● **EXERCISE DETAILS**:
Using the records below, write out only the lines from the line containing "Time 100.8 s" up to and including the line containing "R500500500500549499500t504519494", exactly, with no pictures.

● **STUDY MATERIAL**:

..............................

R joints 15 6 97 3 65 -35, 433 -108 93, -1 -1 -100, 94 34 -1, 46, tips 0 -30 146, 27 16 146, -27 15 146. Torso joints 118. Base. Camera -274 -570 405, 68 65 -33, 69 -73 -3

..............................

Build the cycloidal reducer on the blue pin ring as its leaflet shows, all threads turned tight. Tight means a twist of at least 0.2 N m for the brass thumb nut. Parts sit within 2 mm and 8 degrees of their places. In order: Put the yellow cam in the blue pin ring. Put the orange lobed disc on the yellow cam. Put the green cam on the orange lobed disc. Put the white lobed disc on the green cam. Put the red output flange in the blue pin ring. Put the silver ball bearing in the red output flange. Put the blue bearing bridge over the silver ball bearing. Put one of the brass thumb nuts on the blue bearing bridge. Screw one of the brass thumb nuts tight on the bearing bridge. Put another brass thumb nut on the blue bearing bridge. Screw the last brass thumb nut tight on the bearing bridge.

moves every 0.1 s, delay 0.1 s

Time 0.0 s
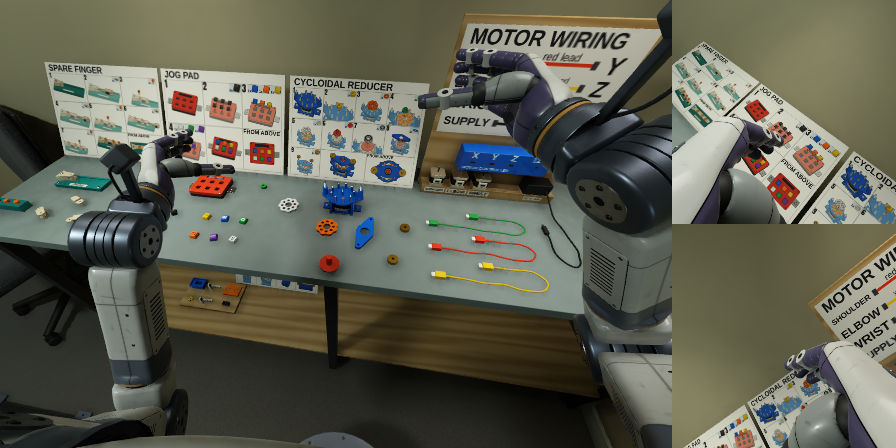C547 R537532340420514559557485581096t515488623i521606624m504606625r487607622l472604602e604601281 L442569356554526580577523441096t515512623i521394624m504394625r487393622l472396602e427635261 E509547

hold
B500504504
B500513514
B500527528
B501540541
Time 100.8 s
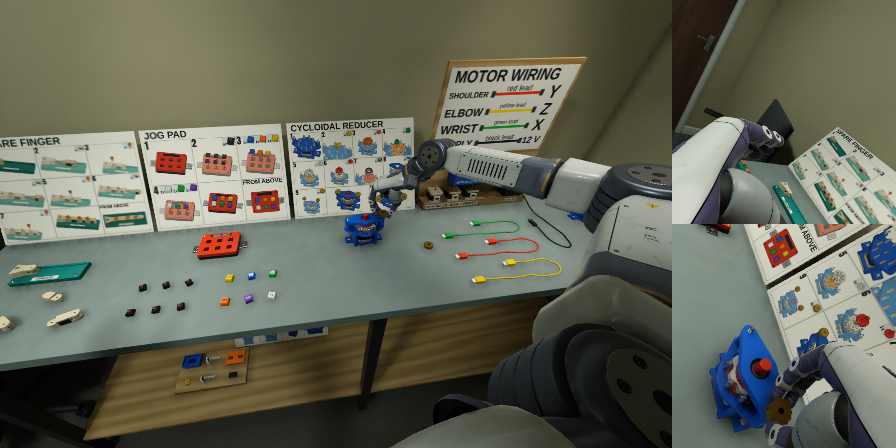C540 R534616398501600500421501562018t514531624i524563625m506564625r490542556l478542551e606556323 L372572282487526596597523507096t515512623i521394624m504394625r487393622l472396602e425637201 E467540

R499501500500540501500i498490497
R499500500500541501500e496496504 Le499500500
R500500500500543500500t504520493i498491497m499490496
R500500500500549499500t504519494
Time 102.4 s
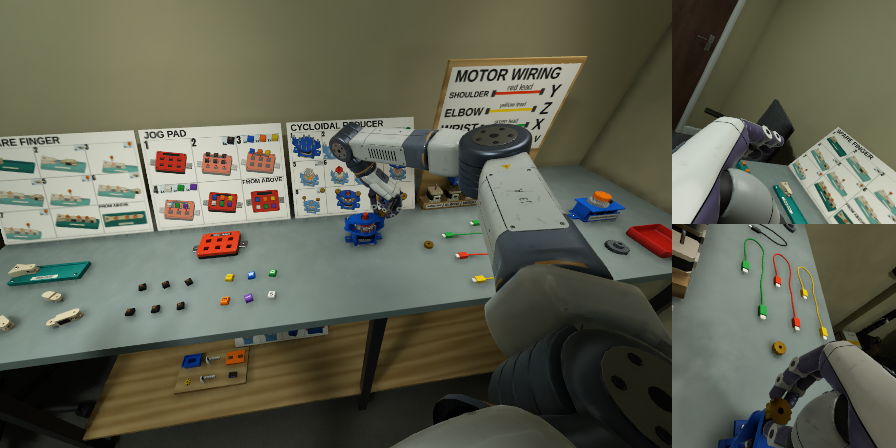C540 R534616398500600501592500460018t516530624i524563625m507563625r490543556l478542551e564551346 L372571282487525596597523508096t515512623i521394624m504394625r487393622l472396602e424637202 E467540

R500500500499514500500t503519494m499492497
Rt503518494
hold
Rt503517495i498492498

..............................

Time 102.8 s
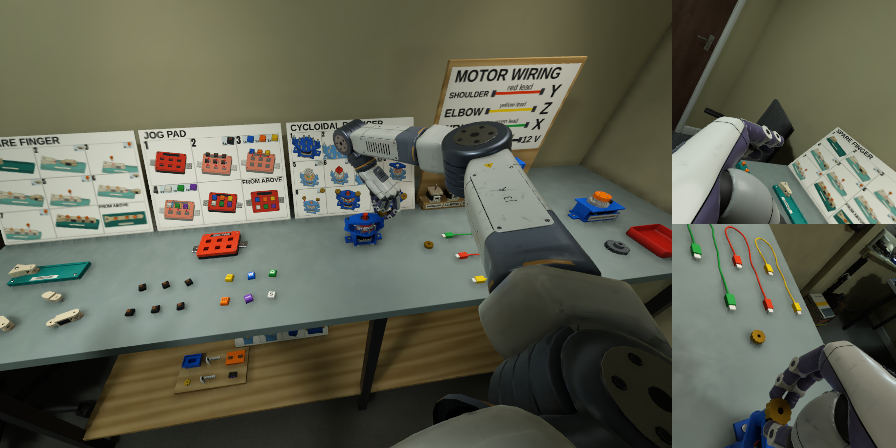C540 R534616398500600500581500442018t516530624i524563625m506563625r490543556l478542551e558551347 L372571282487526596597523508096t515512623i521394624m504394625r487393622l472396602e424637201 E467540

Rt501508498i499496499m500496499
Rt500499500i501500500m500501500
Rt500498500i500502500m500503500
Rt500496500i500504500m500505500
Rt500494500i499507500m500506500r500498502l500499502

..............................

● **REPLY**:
Time 100.8 s
C540 R534616398501600500421501562018t514531624i524563625m506564625r490542556l478542551e606556323 L372572282487526596597523507096t515512623i521394624m504394625r487393622l472396602e425637201 E467540

R499501500500540501500i498490497
R499500500500541501500e496496504 Le499500500
R500500500500543500500t504520493i498491497m499490496
R500500500500549499500t504519494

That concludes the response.